Poso il piccolo bagaglio che ho con me sul pavimento, ma rimango dove sono, incerta sul da farsi, nella speranza che la mia sia solo un'allucinazione dovuta al calo di adrenalina. Ma la curiosità mi frega, così, senza che io dia il comando alle mie gambe, quelle traditrici si muovono da sole e coprono la distanza che mi separa dall'oggetto incriminato.
Lo studio e sì, posso dire con certezza che è la camicia azzurra che portava al Venom e gli stava divinamente, facendo risaltare i suoi occhi chiari nonostante l'oscurità e le pessime luci.
Sembra passata una vita, invece si tratta del fine settimana appena passato. Il week-end più lungo della storia.
Come una drogata in crisi d'astinenza la prendo e la annuso, perché ho sentito la scia del suo profumo colpirmi appena mi sono avvicinata. È un odore limonato e fresco, che tante volte gli ho sentito addosso e tramite cui potrei riconoscerlo in mezzo a un milione di persone, perché è il modo in cui si sposa alla sua pelle che mi è rimasto impresso e ha cambiato il modo di sentire tutte le altre fragranze. Quella di Seb mi fa sentire al sicuro, a casa.

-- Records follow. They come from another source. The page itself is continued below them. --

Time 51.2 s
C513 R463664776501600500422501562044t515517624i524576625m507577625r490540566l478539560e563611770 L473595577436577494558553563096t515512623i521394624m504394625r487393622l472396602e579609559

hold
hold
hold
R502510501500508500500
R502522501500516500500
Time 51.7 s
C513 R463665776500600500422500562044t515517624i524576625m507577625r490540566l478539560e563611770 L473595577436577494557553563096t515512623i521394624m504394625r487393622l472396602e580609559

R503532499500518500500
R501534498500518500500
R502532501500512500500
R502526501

Poco importa che sia il profumo di cui è testimonial, è così lui che sembra che la Maison l'abbia creato ad hoc per Seb.
Questa camicia, per me, ha la stessa importanza di un tesoro prezioso, soprattutto in questo momento. Ho il bisogno di sentirlo vicino, ora che la sua assenza sembra farsi concreta ogni secondo che passa. E no, non è la distanza che c'è tra casa e l'ospedale, ma il fatto che Blaise non è più qui e non abbiamo più scuse per comportarci come abbiamo fatto gli ultimi giorni.
Presumo che torneremo a frequentarci meno, e capisco perché Seb non voglia avere a che fare con me, dopo aver toccato il punto più basso della mia vita al Venom, dove l'ho ferito in modi di cui non sapevo di essere capace.

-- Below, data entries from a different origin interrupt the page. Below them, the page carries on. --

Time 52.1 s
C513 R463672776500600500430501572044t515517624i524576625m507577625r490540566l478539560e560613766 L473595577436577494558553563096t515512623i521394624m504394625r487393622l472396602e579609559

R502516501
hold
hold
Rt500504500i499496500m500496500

Quindi faccio la cosa più stupida che io possa fare, prendo la camicia e per usarla come un antidepressivo naturale, almeno finché Seb non tornerà a casa.

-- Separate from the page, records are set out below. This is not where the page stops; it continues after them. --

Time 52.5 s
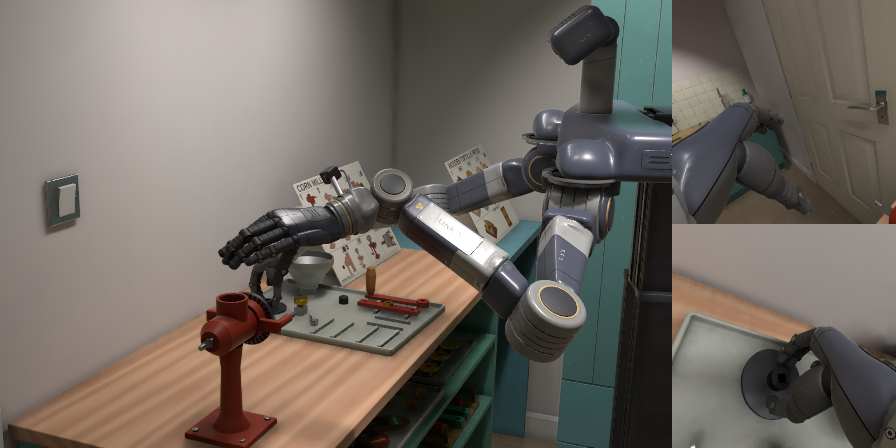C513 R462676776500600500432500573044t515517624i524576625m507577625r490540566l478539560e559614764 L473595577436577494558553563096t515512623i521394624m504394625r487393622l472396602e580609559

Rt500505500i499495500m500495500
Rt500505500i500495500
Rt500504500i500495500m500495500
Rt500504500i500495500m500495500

Non penso che si accorga della mancanza di una camicia di... YVES SAINT LAURENT?
La lascio andare appena, quasi potessi contaminarla con il mio gene della povertà. Ok, no, non sono povera, ma una camicia da ottocento settanta sterline è decisamente al di fuori della mia portata. È il mio affitto, in pratica.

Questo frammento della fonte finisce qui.